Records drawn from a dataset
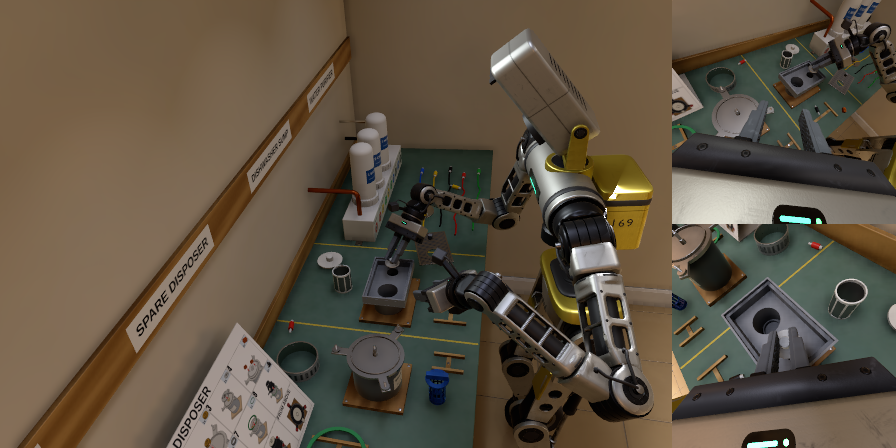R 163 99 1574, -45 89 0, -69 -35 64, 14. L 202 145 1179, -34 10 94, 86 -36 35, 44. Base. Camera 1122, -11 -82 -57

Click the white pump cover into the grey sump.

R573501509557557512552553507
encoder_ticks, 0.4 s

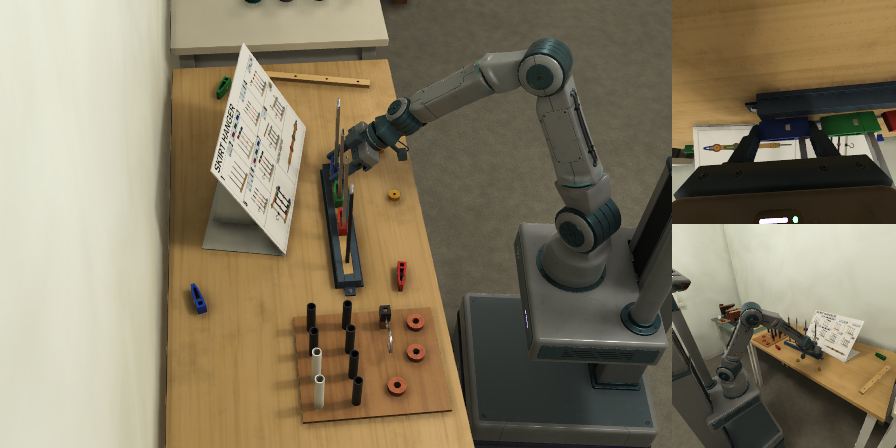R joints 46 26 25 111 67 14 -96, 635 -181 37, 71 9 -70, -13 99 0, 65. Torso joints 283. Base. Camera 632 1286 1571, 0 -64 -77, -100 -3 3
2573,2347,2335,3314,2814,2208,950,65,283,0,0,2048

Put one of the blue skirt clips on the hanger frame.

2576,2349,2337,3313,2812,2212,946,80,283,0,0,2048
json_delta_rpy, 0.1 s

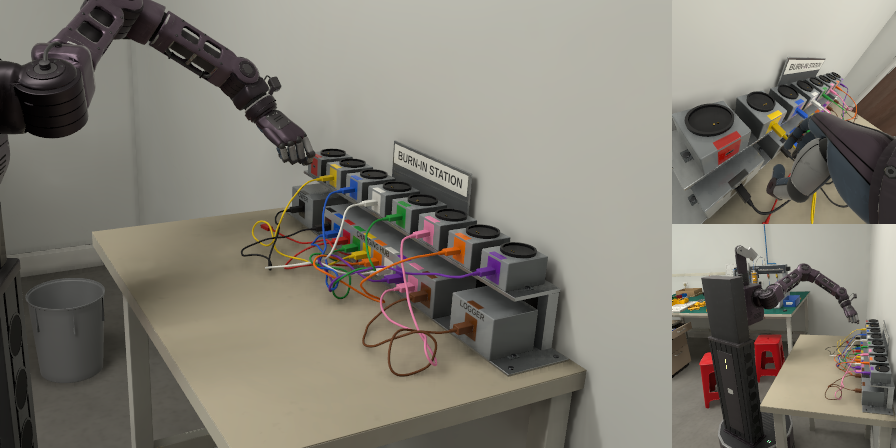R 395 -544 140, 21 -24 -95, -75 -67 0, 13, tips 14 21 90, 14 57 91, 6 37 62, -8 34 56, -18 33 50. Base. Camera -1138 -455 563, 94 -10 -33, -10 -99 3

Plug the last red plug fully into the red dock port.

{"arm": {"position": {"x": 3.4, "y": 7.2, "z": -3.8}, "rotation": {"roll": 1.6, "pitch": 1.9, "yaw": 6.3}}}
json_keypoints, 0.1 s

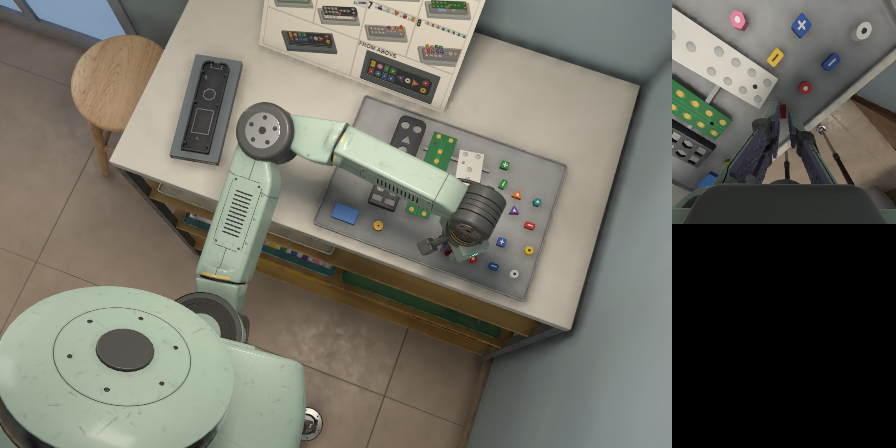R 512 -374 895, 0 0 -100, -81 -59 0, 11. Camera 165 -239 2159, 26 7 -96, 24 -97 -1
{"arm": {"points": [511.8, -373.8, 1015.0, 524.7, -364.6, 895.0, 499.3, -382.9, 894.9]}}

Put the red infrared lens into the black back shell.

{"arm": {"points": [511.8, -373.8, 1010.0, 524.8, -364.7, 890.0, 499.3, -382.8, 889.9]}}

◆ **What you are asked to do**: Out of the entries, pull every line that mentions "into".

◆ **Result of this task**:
Click the white pump cover into the grey sump.
Plug the last red plug fully into the red dock port.
Put the red infrared lens into the black back shell.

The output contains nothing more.